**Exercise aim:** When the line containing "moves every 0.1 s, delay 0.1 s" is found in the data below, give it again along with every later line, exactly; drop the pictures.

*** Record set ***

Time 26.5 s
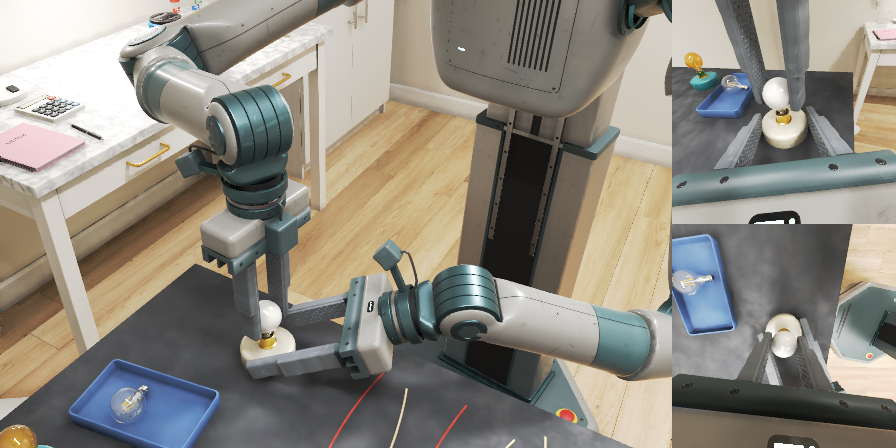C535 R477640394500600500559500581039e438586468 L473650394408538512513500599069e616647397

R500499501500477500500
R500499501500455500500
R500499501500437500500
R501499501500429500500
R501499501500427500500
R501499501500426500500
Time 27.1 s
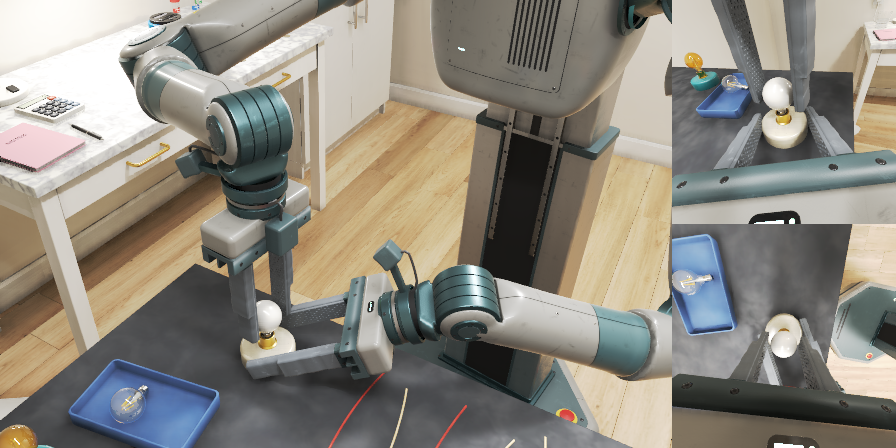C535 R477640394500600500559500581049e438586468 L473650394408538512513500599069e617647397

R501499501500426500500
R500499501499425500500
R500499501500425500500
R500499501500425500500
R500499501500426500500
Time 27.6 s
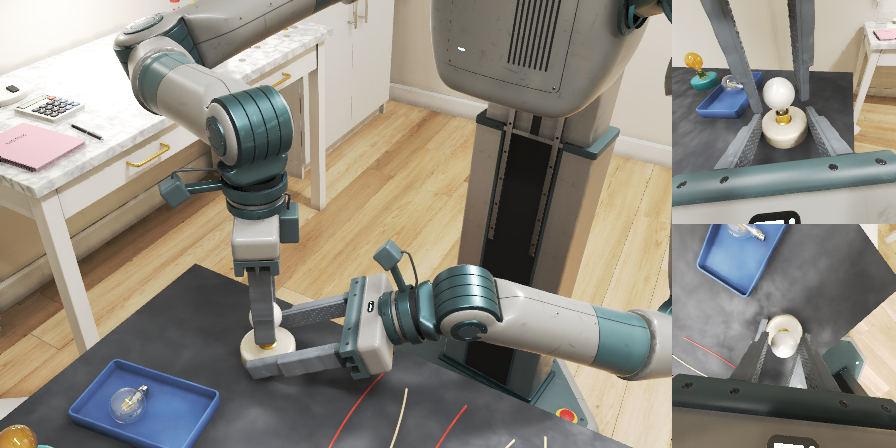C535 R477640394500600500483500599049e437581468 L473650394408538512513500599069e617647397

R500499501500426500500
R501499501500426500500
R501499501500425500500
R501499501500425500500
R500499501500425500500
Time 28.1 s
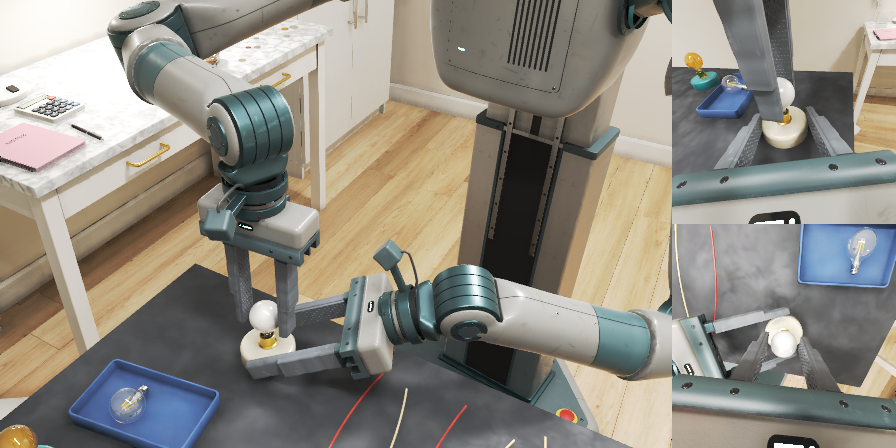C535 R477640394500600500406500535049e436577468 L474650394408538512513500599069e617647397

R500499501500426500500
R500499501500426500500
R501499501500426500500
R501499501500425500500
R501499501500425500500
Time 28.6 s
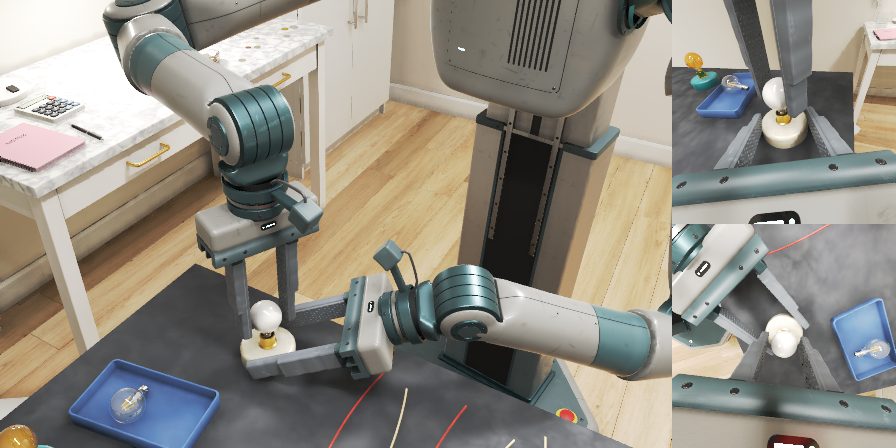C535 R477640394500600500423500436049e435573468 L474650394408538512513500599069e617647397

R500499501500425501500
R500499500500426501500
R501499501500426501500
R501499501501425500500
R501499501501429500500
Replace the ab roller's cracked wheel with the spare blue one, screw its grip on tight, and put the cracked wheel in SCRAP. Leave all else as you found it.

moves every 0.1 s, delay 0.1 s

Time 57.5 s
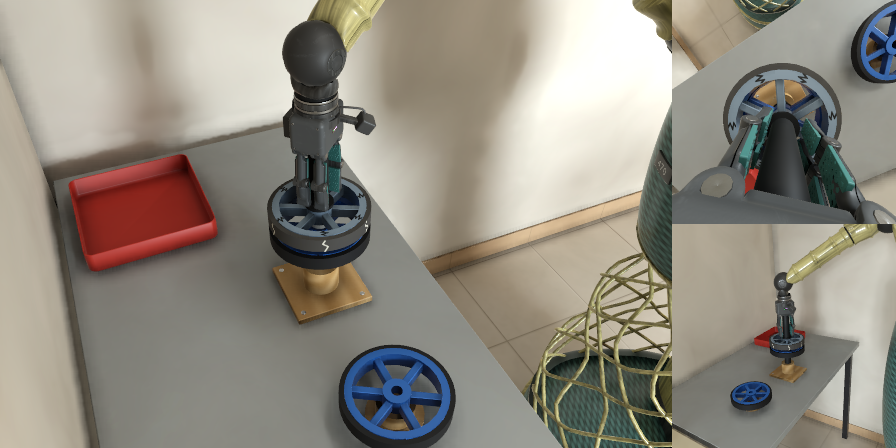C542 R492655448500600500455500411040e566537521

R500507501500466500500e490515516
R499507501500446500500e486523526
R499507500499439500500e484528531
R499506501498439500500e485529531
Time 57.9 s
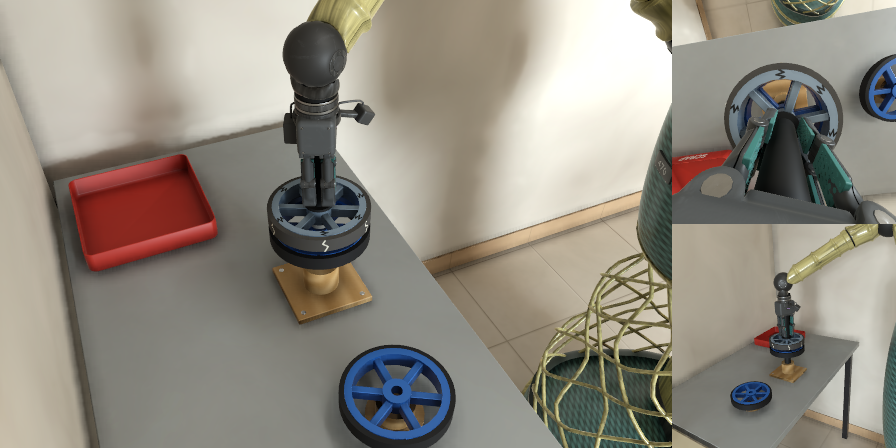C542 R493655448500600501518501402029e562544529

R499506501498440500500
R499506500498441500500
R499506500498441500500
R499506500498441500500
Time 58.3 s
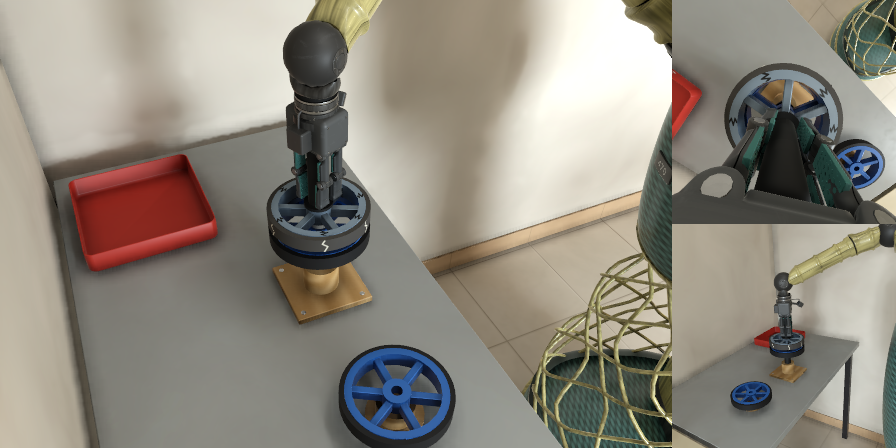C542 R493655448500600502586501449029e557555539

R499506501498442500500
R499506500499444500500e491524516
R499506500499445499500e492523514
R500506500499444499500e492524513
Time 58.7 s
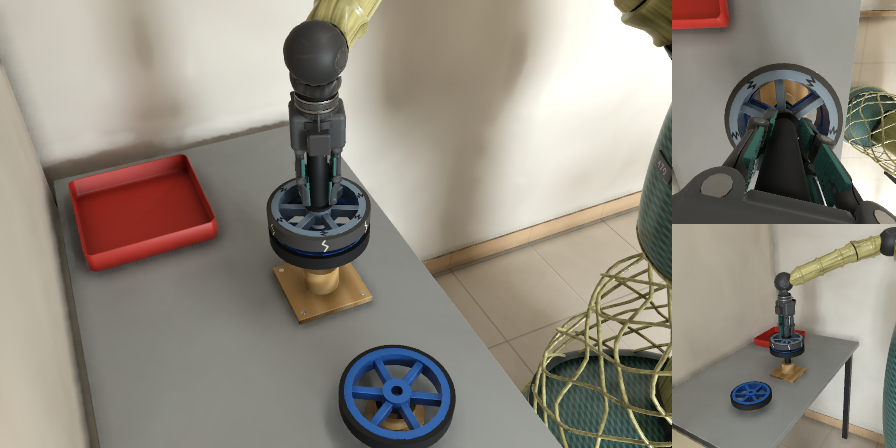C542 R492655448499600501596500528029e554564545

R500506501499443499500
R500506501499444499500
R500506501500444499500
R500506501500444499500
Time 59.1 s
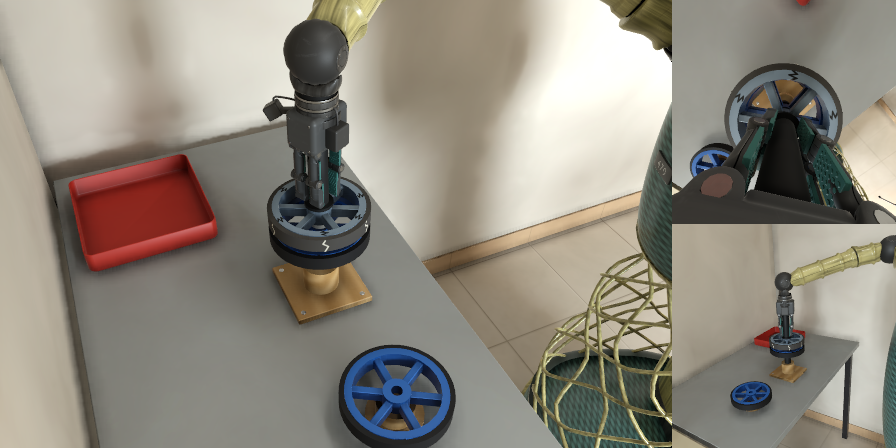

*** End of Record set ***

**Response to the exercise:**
moves every 0.1 s, delay 0.1 s

Time 57.5 s
C542 R492655448500600500455500411040e566537521

R500507501500466500500e490515516
R499507501500446500500e486523526
R499507500499439500500e484528531
R499506501498439500500e485529531
Time 57.9 s
C542 R493655448500600501518501402029e562544529

R499506501498440500500
R499506500498441500500
R499506500498441500500
R499506500498441500500
Time 58.3 s
C542 R493655448500600502586501449029e557555539

R499506501498442500500
R499506500499444500500e491524516
R499506500499445499500e492523514
R500506500499444499500e492524513
Time 58.7 s
C542 R492655448499600501596500528029e554564545

R500506501499443499500
R500506501499444499500
R500506501500444499500
R500506501500444499500
Time 59.1 s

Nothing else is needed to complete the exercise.